There was also our move to Taiwan where my mental health suffered. A relocation followed in the summer of 2018 to Eugene, Oregon, but Eugene didn’t make me happy either. It was, and still is, an overwhelmingly white community. From the beginning of our move, it felt culturally and socially out of touch with what I was used to from a larger and more diverse city. In Eugene, people seemed to wear their politics on their sleeves while remaining intolerant of others. I would hear explicitly racist and anti-Semitic comments at my job and out in the community. So, when I’d see a “Free Palestine” bumper sticker I’d roll my eyes thinking it was either virtue signaling or veiled antisemitism.
So after my wife and I got married in the summer of 2019, I decided to apply to graduate school, hoping it would give me the excuse to do more writing and move me away from Eugene for a more “open-minded” environment. This didn’t mean I wasn’t also struggling with my own prejudices, though. During grad school applications I complained that my application would be overlooked for less-talented but more “diverse” applicants. My wife quickly called out my prejudice and we continued to have difficult conversations with one another, friends, and family about how to transcend these harmful ways of thinking. When an acceptance letter came in the spring of 2020, the challenges of COVID-19 and my self-criticisms told me it wasn’t the appropriate time for me to share a classroom with those I’d privately disparaged only a short time ago.
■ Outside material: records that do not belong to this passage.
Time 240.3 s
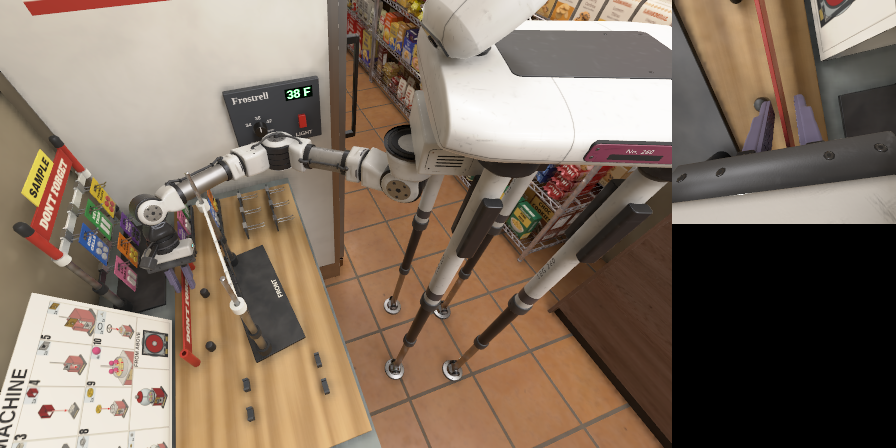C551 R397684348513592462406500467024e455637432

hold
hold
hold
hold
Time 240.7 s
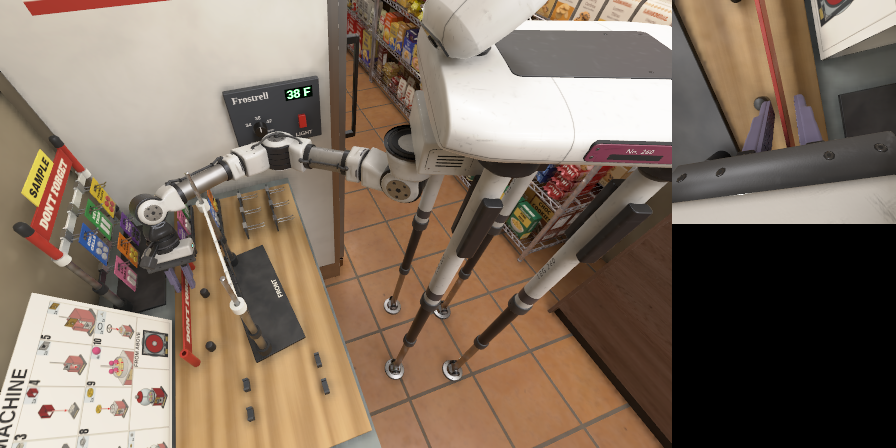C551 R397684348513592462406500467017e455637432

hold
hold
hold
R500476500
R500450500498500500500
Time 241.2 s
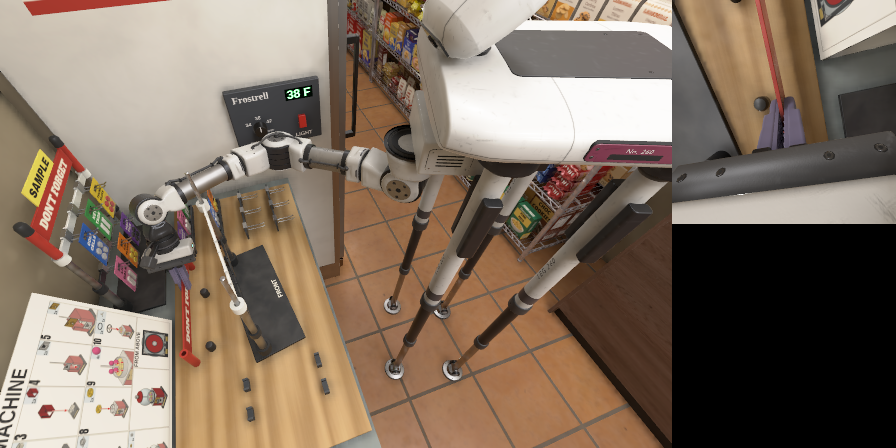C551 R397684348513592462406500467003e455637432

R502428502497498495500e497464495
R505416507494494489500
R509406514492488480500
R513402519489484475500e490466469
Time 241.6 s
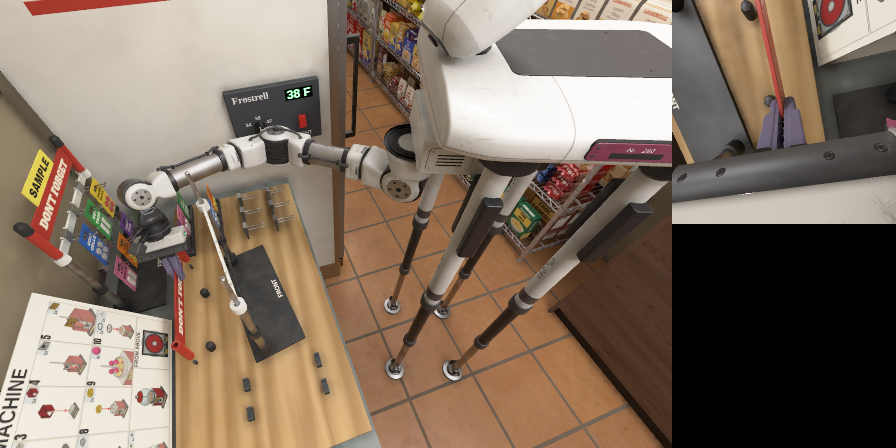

This left me feeling stuck in Eugene and at a job that was becoming increasingly toxic during the pandemic. Then at the end of May, I found myself again in the company of trendy tattooed activists—some with patches or t-shirts expressing solidarity with Palestine. They marched, chanted and yelled for solutions to racial, social and economic inequality. And while I had my doubts about these people, I too was fed up with these same issues. But this time I didn’t want to leave the work almost as soon as I had begun.
The past year has seen my wife continuing to support and challenge me as I stumble through this work and education, which has included: engaging in local issues and politics, providing direct aid to unhoused neighbors, witnessing potentially criminal police violence, and my arrest at a Black Lives Matter protest.
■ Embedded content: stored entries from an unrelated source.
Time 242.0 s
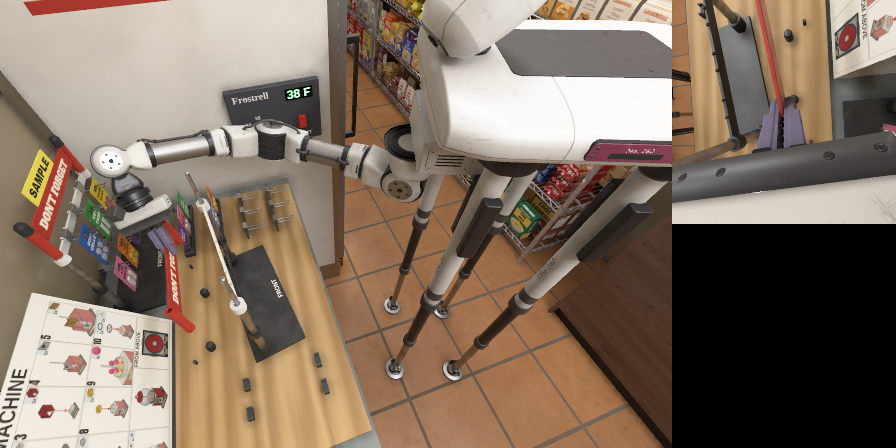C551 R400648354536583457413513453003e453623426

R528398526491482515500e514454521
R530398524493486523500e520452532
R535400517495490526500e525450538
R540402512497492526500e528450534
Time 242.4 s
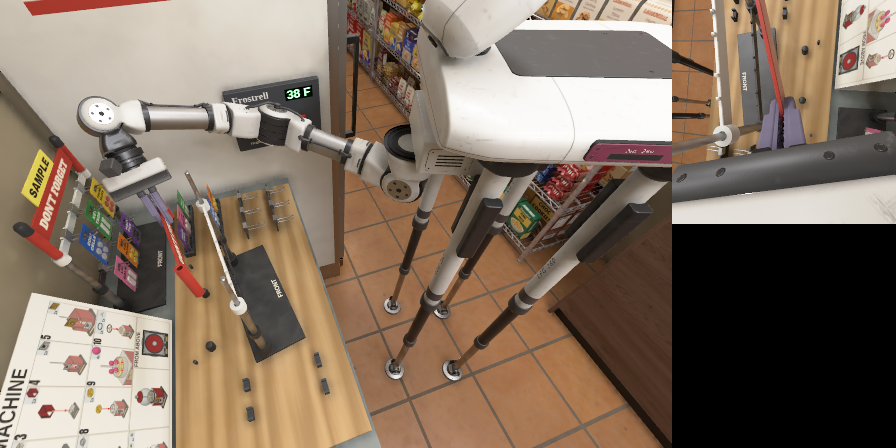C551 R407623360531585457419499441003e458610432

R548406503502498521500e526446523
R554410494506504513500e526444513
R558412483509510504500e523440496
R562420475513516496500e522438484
In regards to the Israeli-Palestinian conflict, this has meant interrogating if the “accidental” harassment against my uncle in Israel would have been warranted had he in fact been Arab or Palestinian? It’s meant analogizing the fake Bedouin experience on Birthright to visiting a phony Native village on a pro-America tour, and drawing parallels between the historically imbalanced violence against communities of color in the United States and that of Palestinians living inside and outside Israel’s borders. I’ve also come to learn about my own ignorance of my fraternity’s unwavering pro-Israel history and ties to white supremacy.
More tragically, it’s meant understanding that as a Jewish child, I was taught to doubt Palestinian victimhood. As a white male, these sentiments bled into other white and male-centric ideas about racial and sexual aggressions—seeing Black victims as “dramatic” or women as “overacting.”
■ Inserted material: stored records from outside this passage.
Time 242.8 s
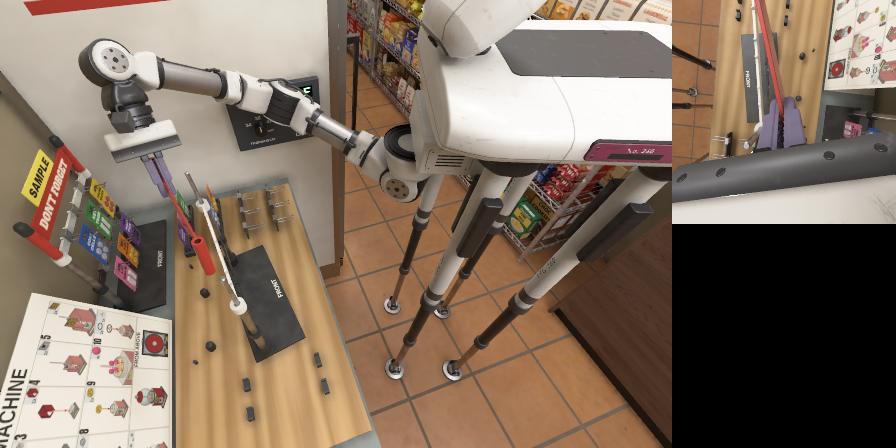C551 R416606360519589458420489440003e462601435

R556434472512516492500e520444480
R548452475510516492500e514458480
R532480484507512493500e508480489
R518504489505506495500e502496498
Viewed on a broader scale, the last year has allowed me to own, apologize, and grow from these mistakes and the misguided lessons of my past. I know I will continue to make mistakes as I work with and alongside different peoples trying to bring about a more just society. Still, I embrace this work with a stronger Jewish identity than I feel I have possessed before, one that places my Jewish identity in conjunction with other historically persecuted peoples, including the Palestinian struggle for self-determination.